If we’re honest with ourselves, there are reasons that the filming of “Red, White and Blue” took such a toll. The summer of 2020 saw what appeared to be a global reckoning for institutional racism, particularly at the hands of the police. So much so that Boyega himself spoke out at a huge London event in Hyde Park in support of black lives.

“Black lives have always mattered,” Boyega said in the opening of his speech. “We have always been important. We have always meant something. We have always succeeded.”

“I need you to understand how painful it is to be reminded every day that your race means nothing,” he continued. “And that isn’t the case anymore. That is never the case anymore.”

“We are a physical representation of our support for George Floyd.”

It was powerful to see Boyega speak his truth and he was thoughtful when asked about if he felt similarly to Logan when it came to trying to build a bridge towards greater understanding and how his celebrity impacted his decisions. To him, with his father a pastor and community leader, speaking out was just a matter of the environment he was raised in.

“I feel like even if I had 200 followers, I would [speak up], but then it was only after that I’d realized, ‘Oh, yeah, it actually means something when you’re now in a [prominent] position,'” he said. “And that then actually requires you to now dial back and have a strategy. You have to have real goals in place and ethics to actually work at this stuff and help to be a small part of the jigsaw puzzle that brings change, and then use your platform to motivate others to do that as well.”

What’s even more gut-wrenching is the fact that the film was largely shot by the time the 2020 protests took place, making the piece even more timely than previously suspected. Reshoots, however, took place after the George Floyd incident and when Boyega returned to set, some changes had been made to the script.

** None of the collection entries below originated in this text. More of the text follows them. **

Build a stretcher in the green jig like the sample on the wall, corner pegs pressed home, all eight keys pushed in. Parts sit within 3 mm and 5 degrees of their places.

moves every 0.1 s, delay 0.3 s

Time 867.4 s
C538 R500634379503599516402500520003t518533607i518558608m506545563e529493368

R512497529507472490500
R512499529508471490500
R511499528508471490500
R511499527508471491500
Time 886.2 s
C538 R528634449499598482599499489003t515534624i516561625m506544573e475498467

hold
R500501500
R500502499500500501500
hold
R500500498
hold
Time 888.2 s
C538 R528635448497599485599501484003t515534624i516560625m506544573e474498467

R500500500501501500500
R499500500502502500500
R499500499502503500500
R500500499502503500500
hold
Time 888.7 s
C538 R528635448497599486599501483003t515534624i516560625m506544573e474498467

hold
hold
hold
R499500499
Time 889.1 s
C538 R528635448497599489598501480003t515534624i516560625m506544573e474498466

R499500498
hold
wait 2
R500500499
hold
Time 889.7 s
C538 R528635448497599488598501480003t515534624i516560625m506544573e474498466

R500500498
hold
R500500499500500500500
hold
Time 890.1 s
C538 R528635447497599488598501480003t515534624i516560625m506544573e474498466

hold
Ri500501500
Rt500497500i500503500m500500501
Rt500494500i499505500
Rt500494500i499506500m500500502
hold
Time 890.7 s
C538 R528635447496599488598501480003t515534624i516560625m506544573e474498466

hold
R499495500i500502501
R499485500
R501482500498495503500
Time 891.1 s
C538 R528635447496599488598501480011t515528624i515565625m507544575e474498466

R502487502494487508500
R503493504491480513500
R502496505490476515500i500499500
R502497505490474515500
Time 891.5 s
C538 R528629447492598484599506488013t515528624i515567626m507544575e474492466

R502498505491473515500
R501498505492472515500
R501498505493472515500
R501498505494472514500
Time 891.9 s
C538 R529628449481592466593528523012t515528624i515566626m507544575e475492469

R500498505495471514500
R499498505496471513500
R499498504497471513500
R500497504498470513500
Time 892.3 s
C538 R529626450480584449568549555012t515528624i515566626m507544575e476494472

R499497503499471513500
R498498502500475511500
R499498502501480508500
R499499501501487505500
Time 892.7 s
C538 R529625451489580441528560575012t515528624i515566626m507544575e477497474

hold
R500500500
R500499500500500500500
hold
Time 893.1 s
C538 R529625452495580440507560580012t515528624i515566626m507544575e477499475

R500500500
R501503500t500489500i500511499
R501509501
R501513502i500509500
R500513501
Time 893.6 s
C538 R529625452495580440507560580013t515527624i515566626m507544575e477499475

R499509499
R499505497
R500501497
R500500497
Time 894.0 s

“We went back to shoot ‘Red, White and Blue’ and the scenes that were added were scenes like when Leroy discovers the horrible stuff written on his door in the changing room and when he comes into the green room and confronts the rest of the officers about not backing him, that was all added after the reshoot period,” Boyega said. “And I don’t know, for me, it felt like I healed from be able to express like that [anger] in that kind of scenario.”